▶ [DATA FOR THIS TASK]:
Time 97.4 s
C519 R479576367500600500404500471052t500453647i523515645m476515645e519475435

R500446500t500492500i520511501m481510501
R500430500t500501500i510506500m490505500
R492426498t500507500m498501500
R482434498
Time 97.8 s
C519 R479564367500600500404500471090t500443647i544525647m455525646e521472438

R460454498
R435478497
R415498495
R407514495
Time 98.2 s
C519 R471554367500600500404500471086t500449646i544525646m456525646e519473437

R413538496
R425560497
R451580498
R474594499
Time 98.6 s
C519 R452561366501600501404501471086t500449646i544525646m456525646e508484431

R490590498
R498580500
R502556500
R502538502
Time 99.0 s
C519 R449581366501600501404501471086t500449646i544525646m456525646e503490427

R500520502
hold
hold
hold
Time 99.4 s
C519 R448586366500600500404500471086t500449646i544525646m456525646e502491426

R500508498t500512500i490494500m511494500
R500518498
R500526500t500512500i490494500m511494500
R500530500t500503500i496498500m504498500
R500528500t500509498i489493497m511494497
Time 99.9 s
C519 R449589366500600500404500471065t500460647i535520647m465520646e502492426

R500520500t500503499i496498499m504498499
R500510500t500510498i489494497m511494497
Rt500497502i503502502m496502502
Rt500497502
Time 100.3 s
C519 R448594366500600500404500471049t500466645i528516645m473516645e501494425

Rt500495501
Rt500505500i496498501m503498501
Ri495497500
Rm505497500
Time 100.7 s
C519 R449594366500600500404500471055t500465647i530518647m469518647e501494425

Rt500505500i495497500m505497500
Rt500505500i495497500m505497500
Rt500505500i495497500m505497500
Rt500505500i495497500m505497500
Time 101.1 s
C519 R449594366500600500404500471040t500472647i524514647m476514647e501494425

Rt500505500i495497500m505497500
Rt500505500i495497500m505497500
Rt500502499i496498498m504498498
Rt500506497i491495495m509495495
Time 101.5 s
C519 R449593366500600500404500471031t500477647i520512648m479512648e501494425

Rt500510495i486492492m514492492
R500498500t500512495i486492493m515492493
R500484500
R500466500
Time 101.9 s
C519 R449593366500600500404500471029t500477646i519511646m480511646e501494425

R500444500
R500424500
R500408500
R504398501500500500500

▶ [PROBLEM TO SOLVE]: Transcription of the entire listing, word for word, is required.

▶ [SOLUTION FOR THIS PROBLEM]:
Time 97.4 s
C519 R479576367500600500404500471052t500453647i523515645m476515645e519475435

R500446500t500492500i520511501m481510501
R500430500t500501500i510506500m490505500
R492426498t500507500m498501500
R482434498
Time 97.8 s
C519 R479564367500600500404500471090t500443647i544525647m455525646e521472438

R460454498
R435478497
R415498495
R407514495
Time 98.2 s
C519 R471554367500600500404500471086t500449646i544525646m456525646e519473437

R413538496
R425560497
R451580498
R474594499
Time 98.6 s
C519 R452561366501600501404501471086t500449646i544525646m456525646e508484431

R490590498
R498580500
R502556500
R502538502
Time 99.0 s
C519 R449581366501600501404501471086t500449646i544525646m456525646e503490427

R500520502
hold
hold
hold
Time 99.4 s
C519 R448586366500600500404500471086t500449646i544525646m456525646e502491426

R500508498t500512500i490494500m511494500
R500518498
R500526500t500512500i490494500m511494500
R500530500t500503500i496498500m504498500
R500528500t500509498i489493497m511494497
Time 99.9 s
C519 R449589366500600500404500471065t500460647i535520647m465520646e502492426

R500520500t500503499i496498499m504498499
R500510500t500510498i489494497m511494497
Rt500497502i503502502m496502502
Rt500497502
Time 100.3 s
C519 R448594366500600500404500471049t500466645i528516645m473516645e501494425

Rt500495501
Rt500505500i496498501m503498501
Ri495497500
Rm505497500
Time 100.7 s
C519 R449594366500600500404500471055t500465647i530518647m469518647e501494425

Rt500505500i495497500m505497500
Rt500505500i495497500m505497500
Rt500505500i495497500m505497500
Rt500505500i495497500m505497500
Time 101.1 s
C519 R449594366500600500404500471040t500472647i524514647m476514647e501494425

Rt500505500i495497500m505497500
Rt500505500i495497500m505497500
Rt500502499i496498498m504498498
Rt500506497i491495495m509495495
Time 101.5 s
C519 R449593366500600500404500471031t500477647i520512648m479512648e501494425

Rt500510495i486492492m514492492
R500498500t500512495i486492493m515492493
R500484500
R500466500
Time 101.9 s
C519 R449593366500600500404500471029t500477646i519511646m480511646e501494425

R500444500
R500424500
R500408500
R504398501500500500500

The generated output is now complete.